The size of sub-matrices and the number of sub-matrix multiplications increases as the size of the nanostructures to be simulated increases. We discuss the correlation between the size of a nanostructure and corresponding computing load with a square nanowire structure as shown in Figure 2a, where the transport happens along the X-direction. As shown in Figure 2b, the number of off-diagonal sub-matrices that need to be computed in step 3 increases in proportion to a square of the number of atomic unitcells that a nanostructure has along the X-direction (X-UC). The size of complex sub-matrices is related to the number of unitcells on the YZ-plane of a nanostructure (YZ-UC) and is proportional to (YZ-UC)² as described in Figure 2c with a couple of examples. Here, the unitcell (UC) is defined as the smallest repeating unit in atomic crystals, and a single UC of cubic semiconductors has a total of 4 atomic layers along the [1 0 0] family of directions. Therefore, if X, Y, and Z are set to the [1 0 0], [0 1 0], and [0 0 1] directions, respectively, a system matrix describing a nanostructure having a single X-UC is composed of 4 × 4 sub-matrices, and the size of these sub-matrices is determined by the YZ-UC. Consequently, the computational burden of step 3 sharply increases as the size of a nanostructure increases.

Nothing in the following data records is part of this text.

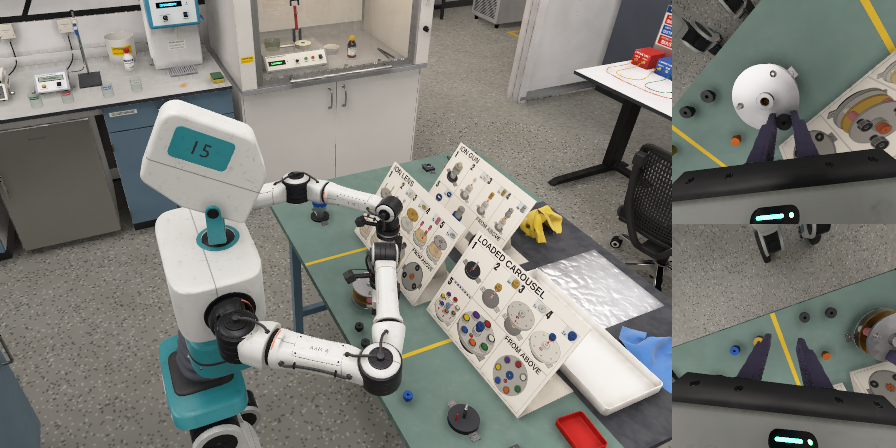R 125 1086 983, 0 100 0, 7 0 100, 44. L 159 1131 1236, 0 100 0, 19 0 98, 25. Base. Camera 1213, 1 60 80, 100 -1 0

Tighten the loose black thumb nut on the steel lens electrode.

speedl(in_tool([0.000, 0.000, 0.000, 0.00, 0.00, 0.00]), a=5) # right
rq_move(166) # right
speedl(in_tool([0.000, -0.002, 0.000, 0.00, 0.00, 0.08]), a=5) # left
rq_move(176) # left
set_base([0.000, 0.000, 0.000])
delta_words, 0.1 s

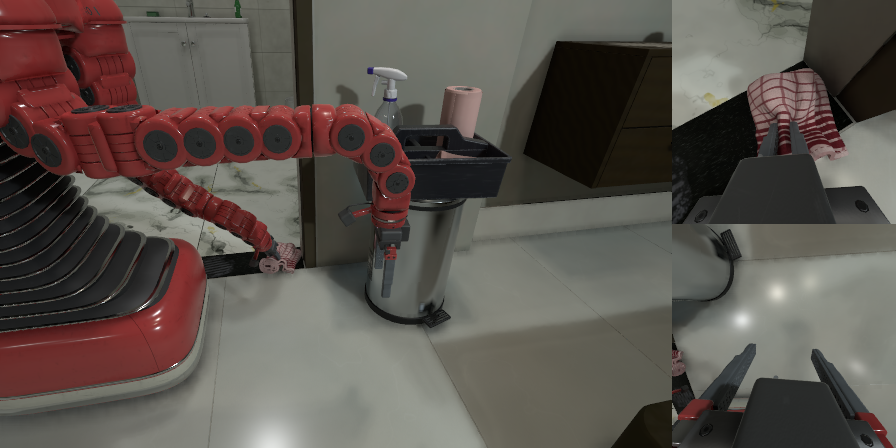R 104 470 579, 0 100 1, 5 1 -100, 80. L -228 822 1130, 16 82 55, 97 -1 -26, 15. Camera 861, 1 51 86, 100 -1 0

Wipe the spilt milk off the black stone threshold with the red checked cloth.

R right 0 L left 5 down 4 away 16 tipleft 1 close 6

2.2. Strategies for Performance Enhancement

This sub-section presents a detailed description of the four technical strategies that are employed to accelerate the RGF computation (particularly step 3 that involves a large number of sub-matrix multiplications) with the aid of manycore computing. We note that the multi-channel DRAM (MCDRAM), the high bandwidth memory on KNL processors (16 GB per node), has been utilized with the memkind library [18] only during the process of sub-matrix multiplication: if a sub-matrix multiplication needs to be conducted, the two source arrays are moved from DDR4 to MCDRAM. The result is then moved back to DDR4 and data in MCDRAM are deleted immediately after the multiplication is completed.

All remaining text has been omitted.